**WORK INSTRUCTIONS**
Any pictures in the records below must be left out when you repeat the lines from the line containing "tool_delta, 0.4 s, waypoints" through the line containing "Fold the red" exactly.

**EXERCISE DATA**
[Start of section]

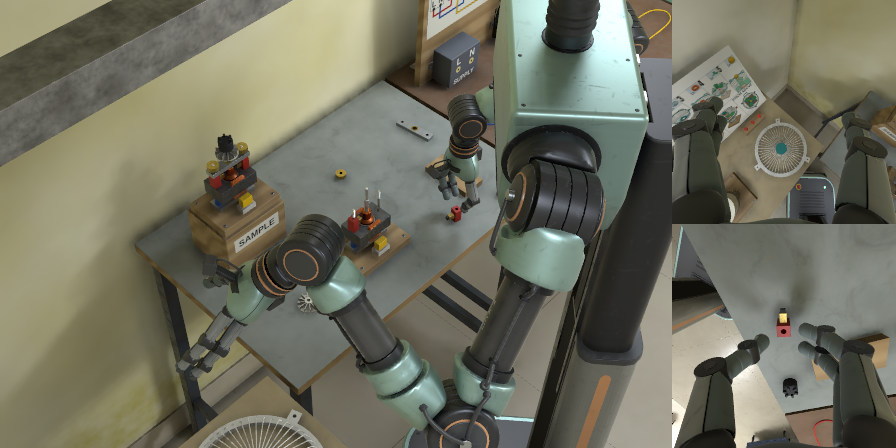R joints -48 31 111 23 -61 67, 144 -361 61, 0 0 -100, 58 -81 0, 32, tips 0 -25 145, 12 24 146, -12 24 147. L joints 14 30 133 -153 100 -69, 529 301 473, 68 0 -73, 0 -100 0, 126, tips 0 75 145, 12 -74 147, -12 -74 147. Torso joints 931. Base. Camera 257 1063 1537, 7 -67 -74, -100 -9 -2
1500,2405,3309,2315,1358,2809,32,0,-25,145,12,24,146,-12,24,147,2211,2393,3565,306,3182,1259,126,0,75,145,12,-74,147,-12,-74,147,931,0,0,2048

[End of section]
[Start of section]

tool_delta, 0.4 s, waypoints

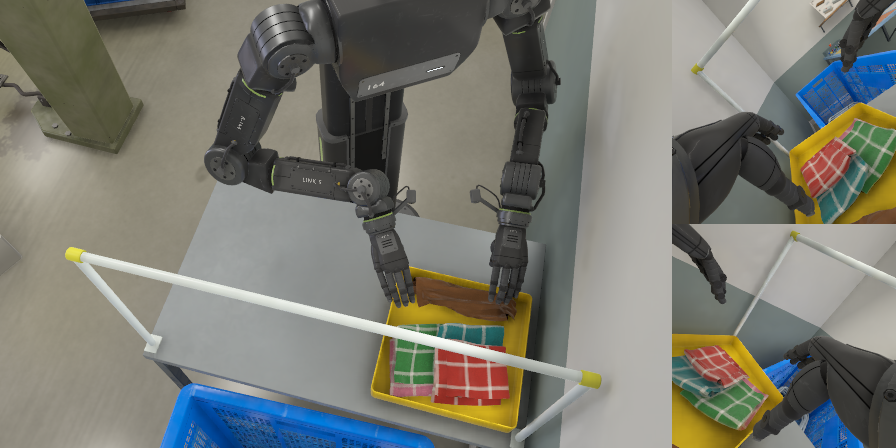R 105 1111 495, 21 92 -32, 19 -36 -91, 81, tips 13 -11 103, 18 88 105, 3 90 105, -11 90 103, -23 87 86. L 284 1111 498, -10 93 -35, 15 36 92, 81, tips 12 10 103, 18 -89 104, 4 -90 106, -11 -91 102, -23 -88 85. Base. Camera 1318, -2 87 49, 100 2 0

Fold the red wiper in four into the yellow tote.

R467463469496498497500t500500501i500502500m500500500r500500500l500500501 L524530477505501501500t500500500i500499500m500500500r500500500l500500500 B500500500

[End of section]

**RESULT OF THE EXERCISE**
tool_delta, 0.4 s, waypoints

R 105 1111 495, 21 92 -32, 19 -36 -91, 81, tips 13 -11 103, 18 88 105, 3 90 105, -11 90 103, -23 87 86. L 284 1111 498, -10 93 -35, 15 36 92, 81, tips 12 10 103, 18 -89 104, 4 -90 106, -11 -91 102, -23 -88 85. Base. Camera 1318, -2 87 49, 100 2 0

Fold the red wiper in four into the yellow tote.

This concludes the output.